The blessing of laughter

So many good things to think about and smile and be thankful for....

Well have a great remainder of the week

Stephen

Monday, September 15, 2008

Ready For Round Two?

Well, it is round two with the side effects of Docetaxel, two more to go. And as some like to call it, the "battle" continues. I am beginning to experience another element in the "battle" that I had not up until now. This time on a more physical level. Up until the last round of chemo I have had little side effects that would knock me out. Not so with the Docetaxel. With this round, like last month, the side effects are posing to put up a good fight. Yesterday the pain began to ache throughout my joints and the sore throat is back again. I am glad that I was given some more meds to ward off the pain but I am looking forward to about Friday when it is over for another time.

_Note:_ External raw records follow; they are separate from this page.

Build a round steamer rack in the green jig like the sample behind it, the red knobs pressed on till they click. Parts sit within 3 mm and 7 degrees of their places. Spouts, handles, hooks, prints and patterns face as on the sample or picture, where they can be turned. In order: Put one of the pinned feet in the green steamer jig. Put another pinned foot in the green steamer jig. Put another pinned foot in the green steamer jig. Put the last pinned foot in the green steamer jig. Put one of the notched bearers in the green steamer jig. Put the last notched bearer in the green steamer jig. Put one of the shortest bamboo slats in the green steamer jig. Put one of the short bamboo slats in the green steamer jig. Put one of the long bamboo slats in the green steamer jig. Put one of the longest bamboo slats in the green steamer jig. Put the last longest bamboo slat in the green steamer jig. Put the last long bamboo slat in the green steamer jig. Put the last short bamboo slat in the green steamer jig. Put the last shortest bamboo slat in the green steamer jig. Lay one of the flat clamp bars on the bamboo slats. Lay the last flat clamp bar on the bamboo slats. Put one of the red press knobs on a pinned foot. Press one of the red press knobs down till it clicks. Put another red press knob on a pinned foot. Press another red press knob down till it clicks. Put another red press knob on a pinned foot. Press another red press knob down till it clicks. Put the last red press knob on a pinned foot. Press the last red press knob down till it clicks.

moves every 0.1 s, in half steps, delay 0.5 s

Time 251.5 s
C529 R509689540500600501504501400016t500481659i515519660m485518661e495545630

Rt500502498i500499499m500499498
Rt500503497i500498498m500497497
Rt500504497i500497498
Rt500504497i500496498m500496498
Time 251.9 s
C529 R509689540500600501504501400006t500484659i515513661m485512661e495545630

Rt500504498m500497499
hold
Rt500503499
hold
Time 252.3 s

It is during this time that I realize that I have put a lot of trust in the doctors, medical field, and the treatments that are available. But as I was awoken several times throughout the night due to the aches, there were a couple of verses that came to mind late last night - Proverbs 3: 5-6 and Exodus 15:2. These two passages are dear to my heart because the first is our wedding text and the second is inscribed on a bracelet I received from my dear friend, Lisa, just before this "battle" began. I may never know why this "battle" needs to take place now but I do know that God is teaching me something. There have been constant and consistent times in which God has whispered gently these verses over the past four months and I am learning from Him. He continues to draw my attention, my trust, and my strength, even during this "battle", back to where I need to focus - ONLY ON HIM.

Cindy

Sunday, September 14, 2008

The Week Has Begun

Well it is Sunday the first day of the week. It is going to be a long week for Cindy. She is already feeling the side effects of her last session of chemo. The pain in her joints is becoming more intense and the expressions on her face says it all. But even in the midst of her pain she still attempts to do things. This afternoon I caught her doing the laundry. When I told her to let me do it, she insisted on continuing. She tries to stay upbeat. I marvel at how brave she is, and how she is able to handle these difficult times.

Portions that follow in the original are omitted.